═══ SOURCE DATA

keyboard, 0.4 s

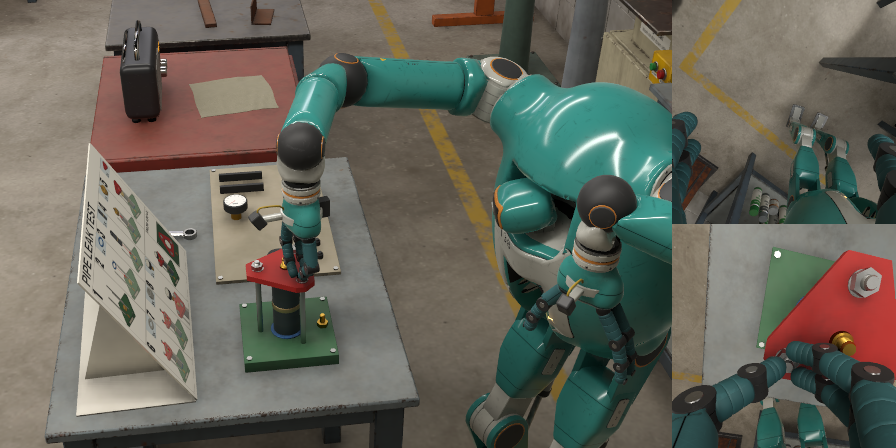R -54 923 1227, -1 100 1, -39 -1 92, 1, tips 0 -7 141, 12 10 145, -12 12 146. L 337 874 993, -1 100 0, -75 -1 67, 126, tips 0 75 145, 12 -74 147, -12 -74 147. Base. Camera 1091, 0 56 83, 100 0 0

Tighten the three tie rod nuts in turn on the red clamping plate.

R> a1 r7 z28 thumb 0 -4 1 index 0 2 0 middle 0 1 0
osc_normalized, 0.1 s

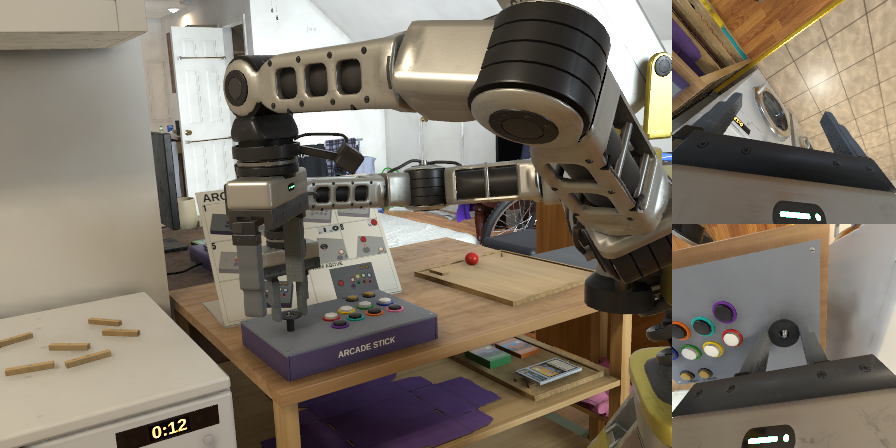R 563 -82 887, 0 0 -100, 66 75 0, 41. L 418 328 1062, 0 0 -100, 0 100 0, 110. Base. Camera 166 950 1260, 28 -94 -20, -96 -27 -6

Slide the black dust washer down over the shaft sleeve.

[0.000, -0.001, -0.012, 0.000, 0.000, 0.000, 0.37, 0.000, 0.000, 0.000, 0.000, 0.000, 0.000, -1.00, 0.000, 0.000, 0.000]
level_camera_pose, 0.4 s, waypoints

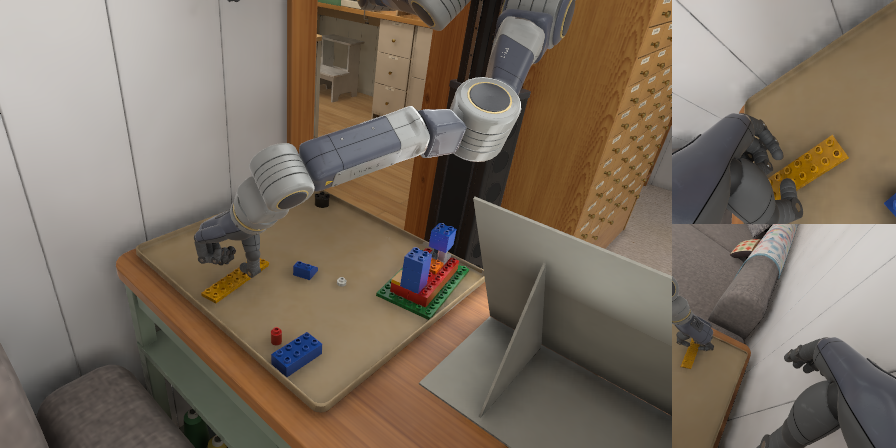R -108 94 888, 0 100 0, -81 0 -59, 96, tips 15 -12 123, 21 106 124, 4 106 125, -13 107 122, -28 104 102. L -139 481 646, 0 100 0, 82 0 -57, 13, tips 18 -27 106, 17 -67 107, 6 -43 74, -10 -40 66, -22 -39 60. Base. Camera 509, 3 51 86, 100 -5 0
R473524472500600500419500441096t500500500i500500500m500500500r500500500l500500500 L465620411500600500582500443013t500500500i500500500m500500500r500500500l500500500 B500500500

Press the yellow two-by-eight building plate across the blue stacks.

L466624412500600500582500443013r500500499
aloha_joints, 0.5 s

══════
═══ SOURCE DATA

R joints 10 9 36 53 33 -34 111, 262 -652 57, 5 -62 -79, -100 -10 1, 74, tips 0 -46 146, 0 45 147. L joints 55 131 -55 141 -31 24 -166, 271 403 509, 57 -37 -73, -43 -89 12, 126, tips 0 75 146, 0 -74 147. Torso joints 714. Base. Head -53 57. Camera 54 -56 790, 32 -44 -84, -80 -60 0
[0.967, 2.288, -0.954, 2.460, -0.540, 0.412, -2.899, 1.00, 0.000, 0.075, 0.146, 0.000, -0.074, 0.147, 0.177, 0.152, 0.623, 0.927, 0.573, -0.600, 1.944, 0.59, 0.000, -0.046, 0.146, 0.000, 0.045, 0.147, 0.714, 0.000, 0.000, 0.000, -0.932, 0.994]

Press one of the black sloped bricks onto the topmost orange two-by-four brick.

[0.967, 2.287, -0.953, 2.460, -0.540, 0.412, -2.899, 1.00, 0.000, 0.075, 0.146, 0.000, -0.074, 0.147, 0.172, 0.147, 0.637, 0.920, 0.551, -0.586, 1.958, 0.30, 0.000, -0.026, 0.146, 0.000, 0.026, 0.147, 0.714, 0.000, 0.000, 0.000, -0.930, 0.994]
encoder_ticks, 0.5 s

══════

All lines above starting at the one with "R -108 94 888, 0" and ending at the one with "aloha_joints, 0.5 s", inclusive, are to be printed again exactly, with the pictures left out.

R -108 94 888, 0 100 0, -81 0 -59, 96, tips 15 -12 123, 21 106 124, 4 106 125, -13 107 122, -28 104 102. L -139 481 646, 0 100 0, 82 0 -57, 13, tips 18 -27 106, 17 -67 107, 6 -43 74, -10 -40 66, -22 -39 60. Base. Camera 509, 3 51 86, 100 -5 0
R473524472500600500419500441096t500500500i500500500m500500500r500500500l500500500 L465620411500600500582500443013t500500500i500500500m500500500r500500500l500500500 B500500500

Press the yellow two-by-eight building plate across the blue stacks.

L466624412500600500582500443013r500500499
aloha_joints, 0.5 s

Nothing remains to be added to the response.